Aku melakukan hal yang sama dan langsung naik ke kamar. Sangat berbalik, bukan, kehidupanku di luar dengan kehidupanku di rumah? Di luar sana aku seperti anak yang tahu tentang
seks--bahkan aku sudah pernah melakukannya dengan kekasihku--eh, Peter. Di depan orangtuaku aku adalah anak yang polos yang sangat membutuhkan perlindungan dan kasih sayang dari mereka. Omong-omong tentang Peter, aku jadi teringat ucapannya lagi.

Sesampainya di kamar, aku melamun memikirkan kejadian tadi. Apa yang dikatakan Peter itu benar? Pertanyaan itu terus menghantuiku.

"Ashley? Sayang? Kau masih bangun?" teriak Mom dari lantai bawah.

"Ya, Mom. Ada apa?"

"Bisakah kau turun sebentar dan melihat siapa tamu kita malam ini?"

"Aku akan segera turun." Aku mengganti bajuku dengan piyama dan langsung ke kamar mandi untuk menggosok gigi. Tidak lupa untuk mencuci mukaku. Aku juga sedikit mengacak-acak rambutku. Kau tahu.

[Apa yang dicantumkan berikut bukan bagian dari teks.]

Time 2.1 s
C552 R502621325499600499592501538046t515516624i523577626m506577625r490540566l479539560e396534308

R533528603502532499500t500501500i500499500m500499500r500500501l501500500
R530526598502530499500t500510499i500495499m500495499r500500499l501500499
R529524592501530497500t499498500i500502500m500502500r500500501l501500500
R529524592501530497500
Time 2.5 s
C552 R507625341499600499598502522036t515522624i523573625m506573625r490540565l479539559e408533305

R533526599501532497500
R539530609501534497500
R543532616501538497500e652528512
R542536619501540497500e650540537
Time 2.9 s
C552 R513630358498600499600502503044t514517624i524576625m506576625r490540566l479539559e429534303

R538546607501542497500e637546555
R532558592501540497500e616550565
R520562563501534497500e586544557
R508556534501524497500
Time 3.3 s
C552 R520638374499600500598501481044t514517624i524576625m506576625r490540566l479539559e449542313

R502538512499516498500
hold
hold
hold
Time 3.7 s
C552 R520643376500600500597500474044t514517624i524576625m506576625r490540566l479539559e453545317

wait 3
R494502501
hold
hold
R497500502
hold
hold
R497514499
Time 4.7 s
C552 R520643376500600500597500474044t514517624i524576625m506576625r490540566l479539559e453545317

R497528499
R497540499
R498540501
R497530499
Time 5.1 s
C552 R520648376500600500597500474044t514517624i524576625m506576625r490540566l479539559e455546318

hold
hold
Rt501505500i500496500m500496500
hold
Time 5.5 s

Aku melakukan ini agar tamu itu tahu kalau aku hanya punya sedikit waktu untuknya karena hey, kau tidak lihat aku sudah pakai piyama?

"Ashley? Kau ini lama sekali."

"Ya, Mom, aku turun." ujarku sambil melangkahkan kakiku menuruni tangga.

"Aku akan tidur sekarang." ucapku ketika aku melihat Peter.

"Tidak, kau tetap disini, Ashley. Kami tidak pernah mengajarimu hal buruk seperti itu." ujar Dad.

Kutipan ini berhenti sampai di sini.